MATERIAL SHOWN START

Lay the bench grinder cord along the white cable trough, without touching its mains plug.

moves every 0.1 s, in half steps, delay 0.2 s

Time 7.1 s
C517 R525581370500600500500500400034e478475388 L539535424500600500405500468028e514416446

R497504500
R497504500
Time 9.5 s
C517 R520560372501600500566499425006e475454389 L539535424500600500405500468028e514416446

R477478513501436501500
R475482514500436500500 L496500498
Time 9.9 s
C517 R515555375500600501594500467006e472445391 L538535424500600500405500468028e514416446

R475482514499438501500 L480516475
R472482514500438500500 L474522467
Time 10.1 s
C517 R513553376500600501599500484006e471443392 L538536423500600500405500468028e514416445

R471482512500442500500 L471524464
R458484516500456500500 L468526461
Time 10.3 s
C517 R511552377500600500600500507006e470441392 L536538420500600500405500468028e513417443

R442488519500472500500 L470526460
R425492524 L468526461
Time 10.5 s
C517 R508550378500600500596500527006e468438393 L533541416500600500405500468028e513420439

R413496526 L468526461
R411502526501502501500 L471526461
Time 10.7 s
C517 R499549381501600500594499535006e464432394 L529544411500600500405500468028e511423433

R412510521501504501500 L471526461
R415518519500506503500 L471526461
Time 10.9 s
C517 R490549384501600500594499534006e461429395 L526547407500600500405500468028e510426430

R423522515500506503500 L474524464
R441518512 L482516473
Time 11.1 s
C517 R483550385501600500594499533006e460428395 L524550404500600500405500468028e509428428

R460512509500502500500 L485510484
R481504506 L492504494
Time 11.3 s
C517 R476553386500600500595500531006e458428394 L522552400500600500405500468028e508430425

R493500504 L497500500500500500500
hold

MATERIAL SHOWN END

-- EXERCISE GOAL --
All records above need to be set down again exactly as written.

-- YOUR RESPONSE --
Lay the bench grinder cord along the white cable trough, without touching its mains plug.

moves every 0.1 s, in half steps, delay 0.2 s

Time 7.1 s
C517 R525581370500600500500500400034e478475388 L539535424500600500405500468028e514416446

R497504500
R497504500
Time 9.5 s
C517 R520560372501600500566499425006e475454389 L539535424500600500405500468028e514416446

R477478513501436501500
R475482514500436500500 L496500498
Time 9.9 s
C517 R515555375500600501594500467006e472445391 L538535424500600500405500468028e514416446

R475482514499438501500 L480516475
R472482514500438500500 L474522467
Time 10.1 s
C517 R513553376500600501599500484006e471443392 L538536423500600500405500468028e514416445

R471482512500442500500 L471524464
R458484516500456500500 L468526461
Time 10.3 s
C517 R511552377500600500600500507006e470441392 L536538420500600500405500468028e513417443

R442488519500472500500 L470526460
R425492524 L468526461
Time 10.5 s
C517 R508550378500600500596500527006e468438393 L533541416500600500405500468028e513420439

R413496526 L468526461
R411502526501502501500 L471526461
Time 10.7 s
C517 R499549381501600500594499535006e464432394 L529544411500600500405500468028e511423433

R412510521501504501500 L471526461
R415518519500506503500 L471526461
Time 10.9 s
C517 R490549384501600500594499534006e461429395 L526547407500600500405500468028e510426430

R423522515500506503500 L474524464
R441518512 L482516473
Time 11.1 s
C517 R483550385501600500594499533006e460428395 L524550404500600500405500468028e509428428

R460512509500502500500 L485510484
R481504506 L492504494
Time 11.3 s
C517 R476553386500600500595500531006e458428394 L522552400500600500405500468028e508430425

R493500504 L497500500500500500500
hold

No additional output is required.